ASIC took action against the Mayfair 101 group of companies, a number of which have since been placed into liquidation, in April last year over the promotion of several products to wholesale investors that the regulator said were marketed using misleading statements around their similarity to bank term deposits.
Ms Chester said the troubled investment manager was not the only provider in the space seeking to target wealthy retirees looking for easy returns since the bottoming out of interest rates.
“Our MIS team is looking across the other asset classes as well – we’ve gone to those who were particularly targeting retirees no longer getting the returns on money in the bank, promising them higher returns but not at the commensurate risk level they were being exposed to,” she said.

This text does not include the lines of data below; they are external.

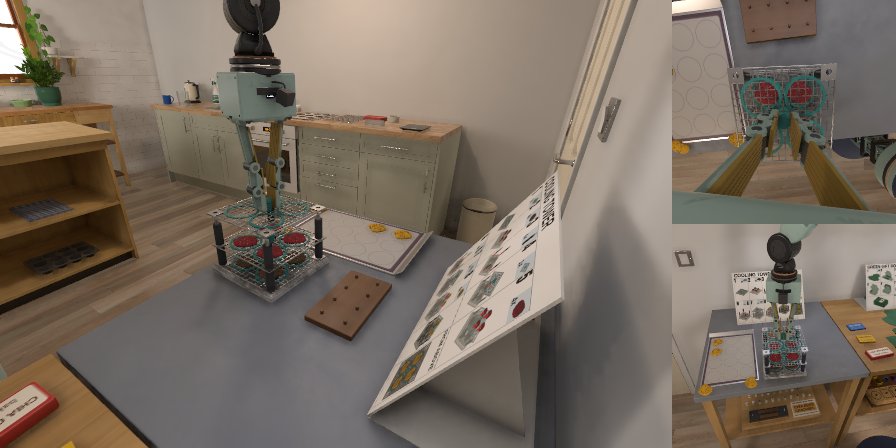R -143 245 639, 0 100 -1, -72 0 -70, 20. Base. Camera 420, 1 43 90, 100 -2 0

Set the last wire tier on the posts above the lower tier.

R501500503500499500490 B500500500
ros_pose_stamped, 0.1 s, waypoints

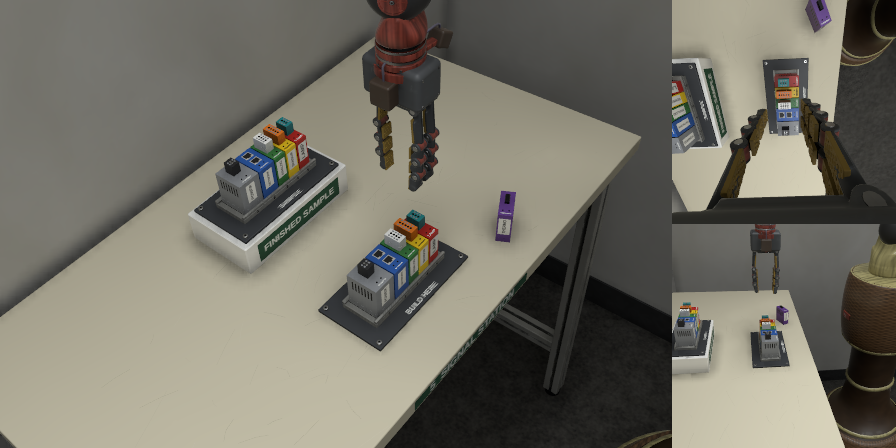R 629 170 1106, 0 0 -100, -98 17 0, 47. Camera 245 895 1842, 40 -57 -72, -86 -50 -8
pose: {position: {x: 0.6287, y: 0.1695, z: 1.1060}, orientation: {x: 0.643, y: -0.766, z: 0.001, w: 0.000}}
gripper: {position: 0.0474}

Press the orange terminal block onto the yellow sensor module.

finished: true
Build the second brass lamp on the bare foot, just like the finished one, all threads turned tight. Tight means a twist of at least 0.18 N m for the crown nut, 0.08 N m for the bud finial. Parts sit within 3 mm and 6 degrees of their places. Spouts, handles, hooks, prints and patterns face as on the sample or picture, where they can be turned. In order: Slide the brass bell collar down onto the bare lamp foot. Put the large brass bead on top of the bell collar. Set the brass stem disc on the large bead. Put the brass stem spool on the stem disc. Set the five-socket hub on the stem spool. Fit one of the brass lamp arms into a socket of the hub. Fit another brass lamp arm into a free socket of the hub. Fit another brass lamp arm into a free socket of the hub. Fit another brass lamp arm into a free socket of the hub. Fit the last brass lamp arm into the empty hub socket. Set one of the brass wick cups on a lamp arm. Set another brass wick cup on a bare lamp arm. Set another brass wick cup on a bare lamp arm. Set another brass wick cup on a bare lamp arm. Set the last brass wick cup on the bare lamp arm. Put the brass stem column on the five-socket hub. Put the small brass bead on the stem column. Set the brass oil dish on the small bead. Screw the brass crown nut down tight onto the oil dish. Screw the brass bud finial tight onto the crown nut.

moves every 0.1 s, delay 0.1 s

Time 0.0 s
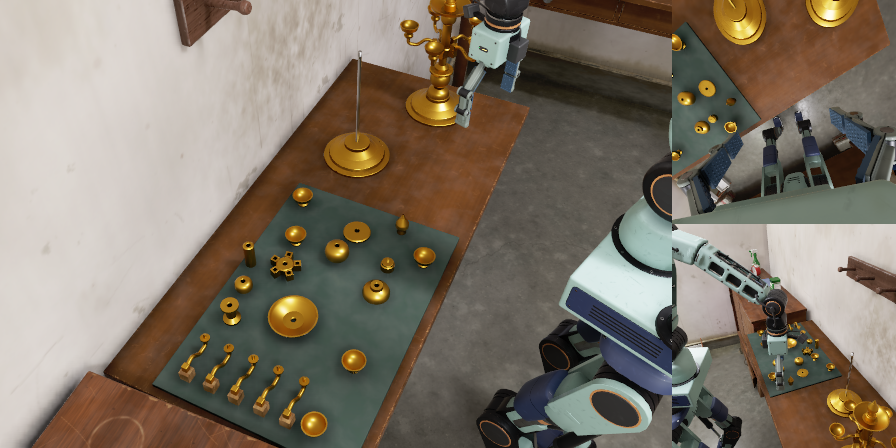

The comments follow the Federal Court ordering the winding up of Mayfair 101 company M101 Nominees in February, after liquidators reported investors were unlikely to see a return from the $65 million raised by investors through the company.
It also follows similar losses suffered by wholesale investors from recent alleged frauds perpetrated by Melissa Caddick and forex investment firm Castle Rock Global Capital, where administrators were recently appointed following the death of the firm’s founder David Hunter Campbell and the disappearance of millions of dollars in investor funds.
Committee member and Coalition MP Bert van Manen asked Ms Chester at the hearing how ASIC was currently “draw[ing] the distinction” between wholesale and retail investors given the movement of much of the financial services industry towards wholesale clients as retail regulations grew increasingly burdensome.
“The law draws that distinction from many years ago before we had a fully mature super system and people were retiring with balances that took them into the wholesale investor category – that’s a matter for Parliament,” Ms Chester said.
“Traditionally ASIC would look after retail investors because we consider they’re a higher risk for harm, but we’re now in a world where wholesale investors are more susceptible to this sort of harm.
“We’ve got Google to help us out in terms of stopping algorithms that were running behind the scenes, where we see social media marketing is going to wholesale investors who we consider to be very vulnerable like retired farmers who type in ‘cash-like returns’. This is where going forward we have to work out what’s the most effective way for us to stem that problem.”